In His patience and deep love, He finds joy in the unraveling process.

Could it be that the pivotal fork in the road is here, is now- the very opportunity for God to pour Himself in the recess of the heart of the chaos and patiently, perfectly unravel the mess?  This takes time and uninterrupted intimacy in the lap of the Great Physician.
And then I ask the obvious, but also the most confusing question of all... why is the unfathomable working of the Holy Spirit penetrating His power deep into the depth of my being, shaking the chains loose, breaking the enmeshment of shame and unraveling the pain of loss and woundedness? The enormity of His love, I will never fully grasp.
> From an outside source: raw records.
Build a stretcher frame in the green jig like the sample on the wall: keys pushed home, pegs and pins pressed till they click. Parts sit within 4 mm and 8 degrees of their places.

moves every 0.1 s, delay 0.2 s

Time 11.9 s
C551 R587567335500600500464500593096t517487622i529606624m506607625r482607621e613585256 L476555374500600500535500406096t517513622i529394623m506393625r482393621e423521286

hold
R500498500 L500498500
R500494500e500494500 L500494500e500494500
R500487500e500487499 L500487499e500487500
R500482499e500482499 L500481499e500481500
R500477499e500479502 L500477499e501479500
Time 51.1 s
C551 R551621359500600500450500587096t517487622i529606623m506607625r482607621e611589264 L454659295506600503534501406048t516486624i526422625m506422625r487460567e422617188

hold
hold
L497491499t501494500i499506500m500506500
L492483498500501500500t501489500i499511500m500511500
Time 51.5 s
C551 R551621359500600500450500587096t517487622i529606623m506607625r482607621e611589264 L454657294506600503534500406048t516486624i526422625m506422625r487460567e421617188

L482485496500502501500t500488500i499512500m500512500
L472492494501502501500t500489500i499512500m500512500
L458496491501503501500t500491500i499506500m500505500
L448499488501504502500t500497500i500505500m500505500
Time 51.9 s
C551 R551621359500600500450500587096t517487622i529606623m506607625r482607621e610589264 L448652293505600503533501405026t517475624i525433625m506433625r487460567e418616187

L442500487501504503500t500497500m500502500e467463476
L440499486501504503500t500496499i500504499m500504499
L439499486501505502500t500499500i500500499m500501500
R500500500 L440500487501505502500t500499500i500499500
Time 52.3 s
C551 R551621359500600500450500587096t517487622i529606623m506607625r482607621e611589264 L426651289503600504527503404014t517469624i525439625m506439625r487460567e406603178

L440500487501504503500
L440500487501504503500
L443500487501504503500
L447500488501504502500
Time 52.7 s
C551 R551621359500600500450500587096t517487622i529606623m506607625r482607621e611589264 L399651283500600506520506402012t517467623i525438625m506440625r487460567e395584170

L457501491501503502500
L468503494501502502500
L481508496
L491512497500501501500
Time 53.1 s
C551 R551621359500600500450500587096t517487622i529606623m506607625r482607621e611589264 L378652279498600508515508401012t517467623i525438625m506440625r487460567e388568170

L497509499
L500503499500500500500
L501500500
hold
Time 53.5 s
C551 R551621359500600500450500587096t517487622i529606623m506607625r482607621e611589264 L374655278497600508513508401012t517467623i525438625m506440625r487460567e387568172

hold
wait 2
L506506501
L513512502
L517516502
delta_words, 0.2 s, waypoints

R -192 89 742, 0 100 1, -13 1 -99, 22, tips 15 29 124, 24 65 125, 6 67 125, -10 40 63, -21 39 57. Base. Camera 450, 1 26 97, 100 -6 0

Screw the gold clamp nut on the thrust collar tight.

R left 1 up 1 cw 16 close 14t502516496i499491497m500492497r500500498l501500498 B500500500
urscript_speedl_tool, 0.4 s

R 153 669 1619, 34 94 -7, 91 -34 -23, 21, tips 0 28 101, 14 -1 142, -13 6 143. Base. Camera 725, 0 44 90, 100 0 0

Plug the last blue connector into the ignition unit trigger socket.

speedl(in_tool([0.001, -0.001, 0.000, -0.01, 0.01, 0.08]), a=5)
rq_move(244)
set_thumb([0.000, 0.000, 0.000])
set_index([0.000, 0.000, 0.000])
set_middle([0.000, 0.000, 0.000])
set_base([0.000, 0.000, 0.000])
And, more often than not, the busyness of life has significant weight which tends to pull & lure me in different directions, making time with God limited and often interrupted.
But through more error than success, I've come to the firm conclusion it's only when I get to a place of solitude, of quietness, of rest, of time out, can I begin to hear the gentle whisper of God's healing voice and strong presence of His Spirit which pours out His unspeakable, transformational love for me (Romans 5:5).

Could it be this is an opportunity to...
Peal off the masks.
Abandon the facade.
Leave the masquerade...
and come before God transparent, raw, exposed?

Could it be that just this simple act has enough power to radically free the chained heart and usher in beauty of order and transformation within the jewelry box of my soul?

My eyes stumbled on James 4:7 yesterday.  Oh, what an accurate depiction of choosing to come before the healer and grieve losses, acknowledge defects of character, face past violations, release strong holds, confess fears... and profess anything that is separating me from God.

"So humble myself before God.
Resist the devil and He will flee from me.
Come close to God and God will come close to me.
Wash my hands.
Purify my heart for my loyalty is divided between God and the world.
Let there be tears for what I have done (and/or what has been done to me).
Let there be sorrow and deep grief.
Be sadness instead of laughter.
Gloom instead of of joy.
Humble myself before the Lord, and He will lift me up in honor."

And it's exactly here in this hour, in this moment, in this time, in this place, where He reaches down, wipes my tear stained cheek and brings order to my mess.  It's here He surpasses the beauty of the outward with the unmatching grace of the inward.